MYSQL_HISTORY files are used by certain MySQL database clients to log and keep track of executed SQL queries and serve as reference for web administrators in case something goes wrong. These files are essential for database management and often contain highly sensitive information, such as database names, table and column names, as well as account passwords.

Similarly, ENV files are used by many web applications to store access credentials and are some of the worst files to have exposed for any website.

Leaving such files publicly accessible can be catastrophic for a company, says Stephen Curry, CEO of secure E-Sign service provider CocoSign, adding that “unsecured data can put customers' personal information at risk.”

“If this data is breached, any customer that has their records hacked will start receiving spam mail or undesirable phone calls,” Curry explains.

Needless to say, both MYSQL_HISTORY and ENV files are highly valuable targets for threat actors, as their public exposure can lead to personal data theft, malware or ransomware injections, and even full website takeovers.

Protecting against unauthorized access via leftover files

According to Sam Jadali, the founder of cyber defense and threat detection service provider Melurna, widespread malicious botnets have enabled bad actors to scan domains for frequently used file names that contain sensitive information.

“The ubiquitous and pervasive nature of these bots makes it increasingly easy to compromise servers.
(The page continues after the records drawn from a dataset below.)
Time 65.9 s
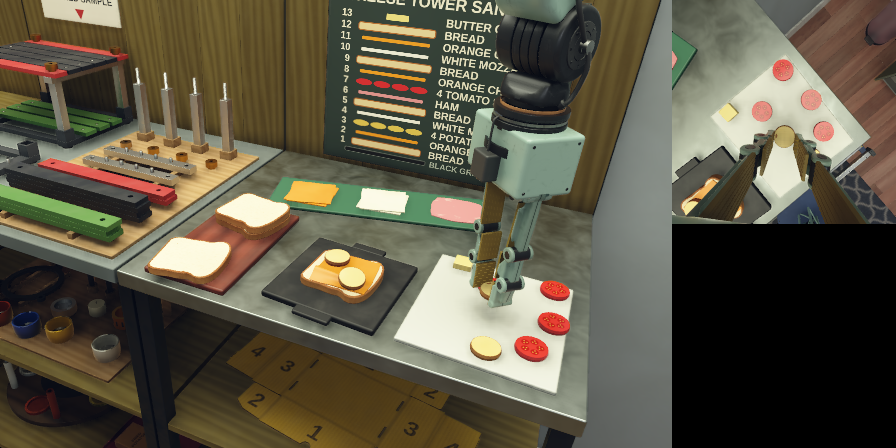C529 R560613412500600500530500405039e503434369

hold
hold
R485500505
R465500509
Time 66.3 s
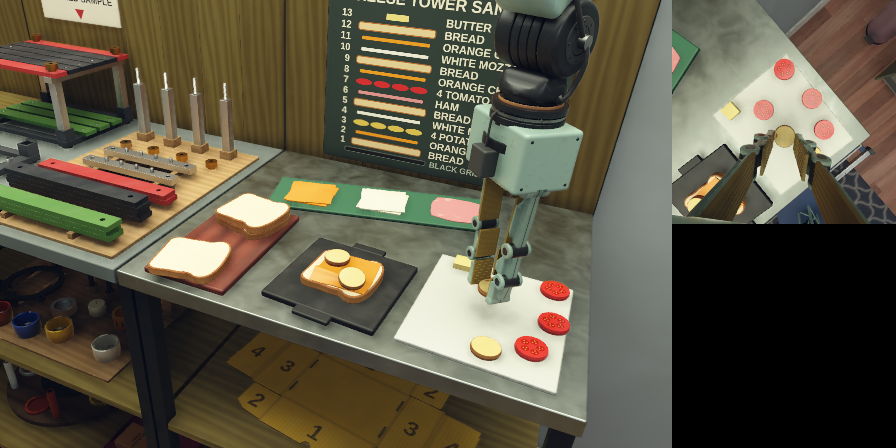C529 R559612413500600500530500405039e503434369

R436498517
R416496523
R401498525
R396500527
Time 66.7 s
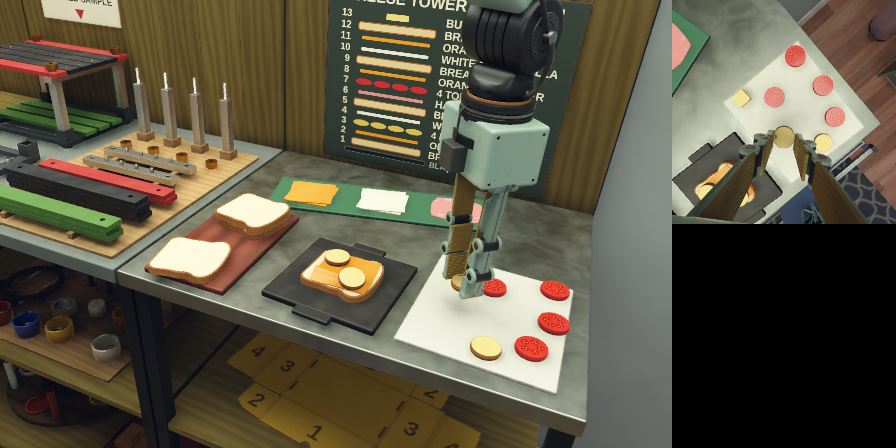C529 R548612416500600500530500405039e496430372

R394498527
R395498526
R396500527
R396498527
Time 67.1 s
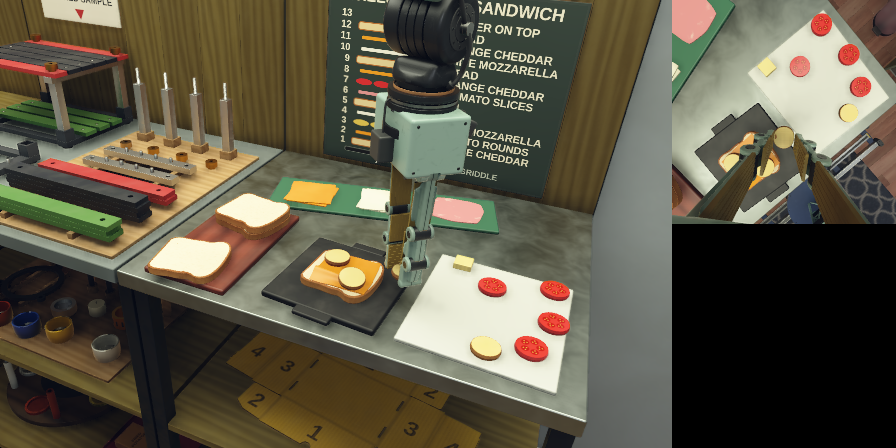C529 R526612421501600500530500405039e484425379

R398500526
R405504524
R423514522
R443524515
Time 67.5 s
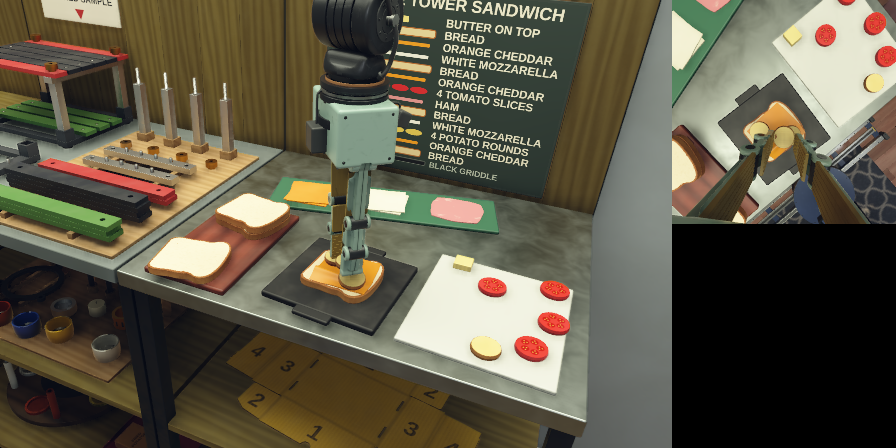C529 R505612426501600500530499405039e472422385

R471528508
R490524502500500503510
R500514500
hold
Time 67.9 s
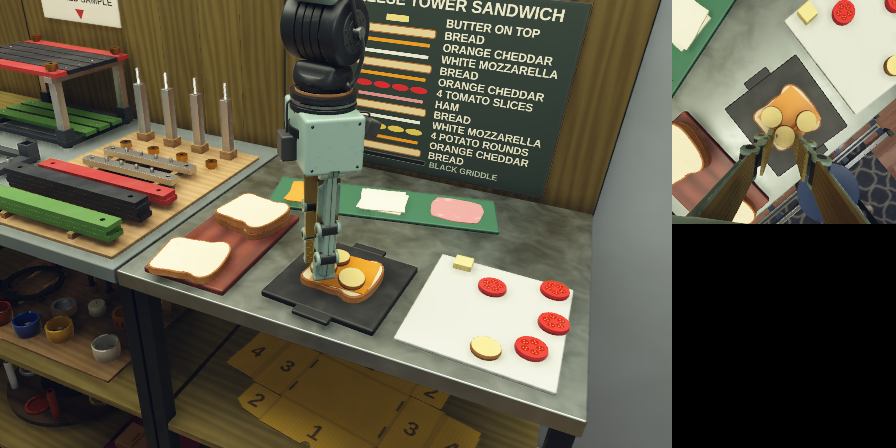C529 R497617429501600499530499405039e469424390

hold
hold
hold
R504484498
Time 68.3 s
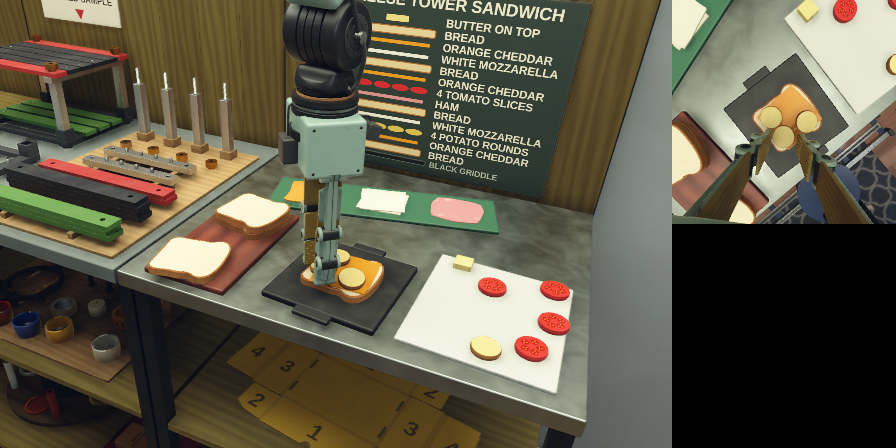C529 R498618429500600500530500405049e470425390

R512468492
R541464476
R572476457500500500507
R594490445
Web and app developers may forget to delete backups, application environment or MySQL history files,” Jadali told CyberNews.

“When left in publicly accessible locations, bad actors use the data to discover credentials, map server infrastructure, perform lateral attacks, inject malware, or infect servers with ransomware. Using today’s advanced technology, hackers can scan the global internet IPv4 range in less than 5 minutes.”
Sam Jadali, founder of Melurna

When it comes to web infrastructure, Jadali says that prevention is the best preparation. He recommends filtering malicious bots by using properly configured web application firewalls.
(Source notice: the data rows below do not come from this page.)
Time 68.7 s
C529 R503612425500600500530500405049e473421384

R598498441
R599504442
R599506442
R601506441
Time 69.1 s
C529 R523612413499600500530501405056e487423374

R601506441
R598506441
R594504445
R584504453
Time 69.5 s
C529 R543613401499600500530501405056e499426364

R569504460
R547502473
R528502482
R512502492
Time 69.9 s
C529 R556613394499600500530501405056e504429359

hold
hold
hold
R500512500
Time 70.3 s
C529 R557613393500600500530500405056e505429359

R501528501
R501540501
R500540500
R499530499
“However, the future of safeguarding our data requires the sustained collaboration of developers and hosting providers. Web users and developers must practice proper security hygiene, and hosting providers must stay abreast of the latest attack vectors,” concludes Jadali.
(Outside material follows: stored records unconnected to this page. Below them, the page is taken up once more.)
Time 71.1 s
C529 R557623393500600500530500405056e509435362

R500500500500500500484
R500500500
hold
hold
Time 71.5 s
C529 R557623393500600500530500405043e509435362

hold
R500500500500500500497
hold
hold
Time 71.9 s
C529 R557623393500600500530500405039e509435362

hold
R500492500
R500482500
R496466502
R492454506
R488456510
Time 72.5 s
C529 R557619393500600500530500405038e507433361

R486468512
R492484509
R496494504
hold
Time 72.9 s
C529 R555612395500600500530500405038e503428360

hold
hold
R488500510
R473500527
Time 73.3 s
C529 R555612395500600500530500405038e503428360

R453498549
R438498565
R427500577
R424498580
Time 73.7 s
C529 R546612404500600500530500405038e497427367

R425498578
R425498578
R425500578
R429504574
Meanwhile, Zur Ulianizky recommends the following security best practices to web server administrators:

Make sure that the team is aware of secure development. In addition, it's important that the developers are aware of OWASP TOP 10 vulnerabilities and how to prevent them during the development.
Any input by the user must be validated. In addition, make sure that the output is sanitized.
Exceptions must be handled. Make sure that every exception is handled properly. Attackers are using exceptions in order to gather the information that can aid in additional attacks.
Use browser security headers, such as HSTS, X-Frame-Options, and X-XSS protection.
Implement Identity and Access Management in order to follow the least privilege principle.
Run automatic security products to reveal vulnerabilities during the development, testing, and deployment of new versions of the application.
Perform manual penetration testing assessment on a regular basis.